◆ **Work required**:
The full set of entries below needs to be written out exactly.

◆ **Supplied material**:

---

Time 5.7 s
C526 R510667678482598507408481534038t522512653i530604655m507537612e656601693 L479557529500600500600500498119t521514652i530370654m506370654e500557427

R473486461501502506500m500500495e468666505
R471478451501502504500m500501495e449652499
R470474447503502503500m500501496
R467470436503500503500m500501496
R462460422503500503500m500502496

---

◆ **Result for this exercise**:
Time 5.7 s
C526 R510667678482598507408481534038t522512653i530604655m507537612e656601693 L479557529500600500600500498119t521514652i530370654m506370654e500557427

R473486461501502506500m500500495e468666505
R471478451501502504500m500501495e449652499
R470474447503502503500m500501496
R467470436503500503500m500501496
R462460422503500503500m500502496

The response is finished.